La radiothérapie peut être curative chez les patients atteints d'un cancer de l'œsophage précoce

Le cancer de l'œsophage a connu une augmentation significative de son incidence et un taux de mortalité élevé au Brésil ces dernières années. L'Institut National du Cancer (INCA), avec la publication des estimations pour le triennat 2026-2028, montre que la projection annuelle de la maladie est passée de 8.200 nouveaux cas au cours du triennat précédent à 11.390 nouveaux cas, soit une variation de 38,9%. Une enquête réalisée sur la base du Système d'Information sur la Mortalité (SIM) du Ministère de la Santé indique que le pays a enregistré 8.677 décès en 2024, dont 6.830 chez les hommes et 1.847 chez les femmes, un scénario associé à une plus grande exposition des hommes à des facteurs de risque tels que le tabagisme et la consommation d'alcool.

Dans ce scénario, la radiothérapie reste l’un des piliers du traitement multimodal. Au cours d'Abril Azul Claro, un mois consacré à la sensibilisation au cancer de l'œsophage, les experts soulignent que cette modalité a un rôle qui va du contrôle des symptômes aux stratégies à visée curative. « La radiothérapie reste un élément fondamental de l'approche thérapeutique du cancer de l'œsophage. Chaque cas doit être évalué individuellement, en tenant compte de la localisation de la tumeur, du stade et de l'état clinique du patient », explique le radio-oncologue Wilson José de Almeida Jr., président de SBRT.

La possibilité de guérison par radiothérapie est particulièrement importante dans les tumeurs diagnostiquées à un stade précoce et dans les cas localement avancés. Dans ces scénarios, le traitement peut être utilisé seul ou associé à une chimiothérapie et une intervention chirurgicale. La radiochimiothérapie, par exemple, est souvent utilisée comme stratégie principale lorsque la chirurgie n'est pas viable, soit en raison de la localisation de la tumeur, soit en raison de l'état clinique du patient. « Dans certaines situations, il est possible d'obtenir une réponse complète, permettant un traitement plus conservateur sans résection chirurgicale », explique le spécialiste.

Outre son potentiel curatif, la radiothérapie joue également un rôle important dans le traitement néoadjuvant, lorsqu'elle est réalisée avant une intervention chirurgicale pour réduire la tumeur et augmenter les chances de résection complète. Aux stades plus avancés ou métastatiques, l'indication devient palliative, contribuant au soulagement de symptômes tels que la douleur et la difficulté à avaler, l'un des principaux impacts de la maladie sur la qualité de vie.

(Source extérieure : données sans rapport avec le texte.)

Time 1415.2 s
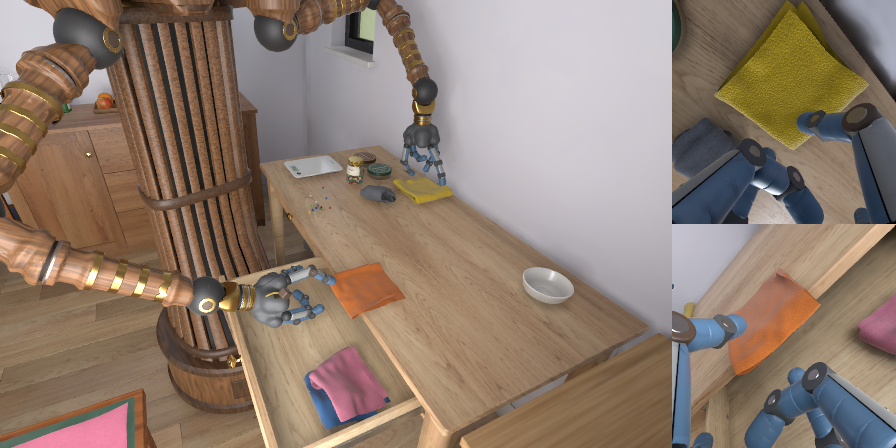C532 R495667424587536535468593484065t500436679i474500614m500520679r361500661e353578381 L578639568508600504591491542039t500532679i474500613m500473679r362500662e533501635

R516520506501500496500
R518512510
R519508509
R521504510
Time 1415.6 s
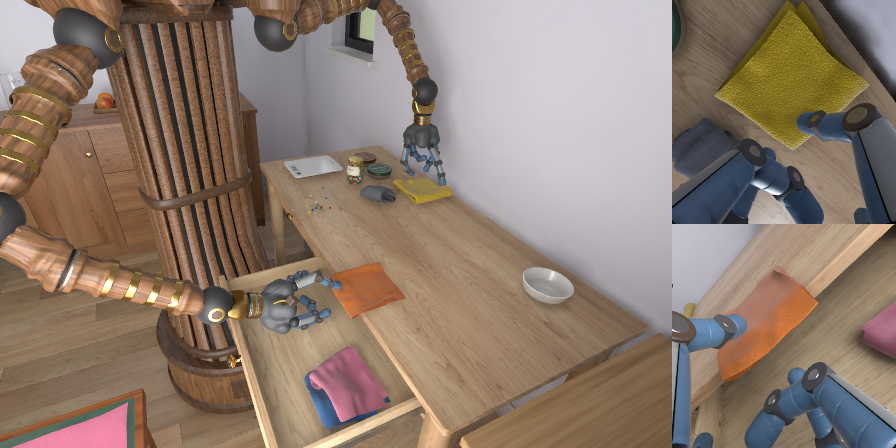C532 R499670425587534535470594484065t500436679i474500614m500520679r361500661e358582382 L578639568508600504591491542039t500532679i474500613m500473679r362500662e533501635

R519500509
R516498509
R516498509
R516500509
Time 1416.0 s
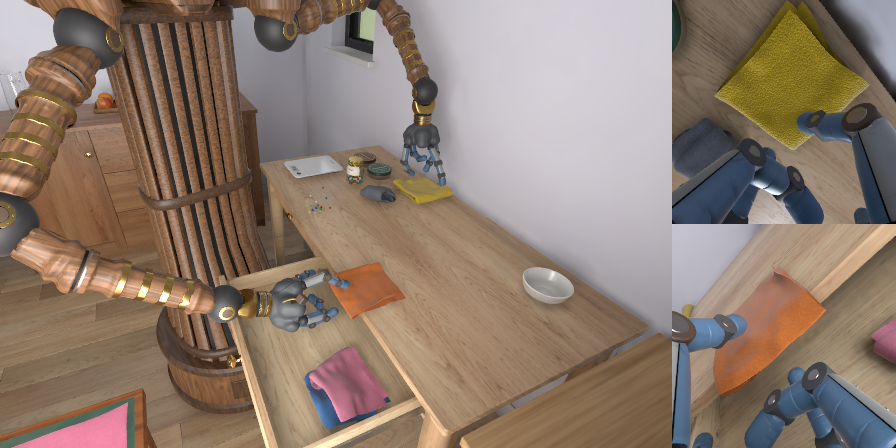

Les deux principaux sous-types de cancer de l'œsophage sont le carcinome épidermoïde et l'adénocarcinome, qui présentent des différences importantes en termes de facteurs de risque et de comportement clinique. Le carcinome épidermoïde est responsable d'environ 96 % des cas au Brésil, selon l'INCA, et est fortement associé au tabagisme et à la consommation d'alcool. L'adénocarcinome est lié à l'obésité, au reflux gastro-œsophagien chronique et à l'œsophage de Barrett. Cette distinction est cruciale pour le choix thérapeutique et le pronostic.

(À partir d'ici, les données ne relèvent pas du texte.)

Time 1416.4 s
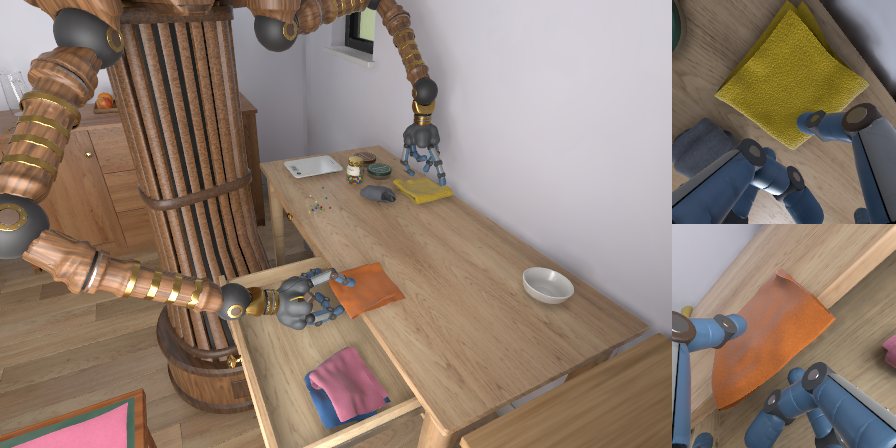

Malgré les progrès, le diagnostic précoce reste un défi. Aux premiers stades, la maladie est généralement silencieuse. Lorsqu'ils sont présents, des symptômes tels que des difficultés à avaler, une perte de poids, des douleurs thoraciques et des brûlures d'estomac persistantes doivent être étudiés. Une identification précoce augmente considérablement les chances d'obtenir un traitement curatif et renforce l'importance des campagnes de sensibilisation, telles que Abril Azul Claro.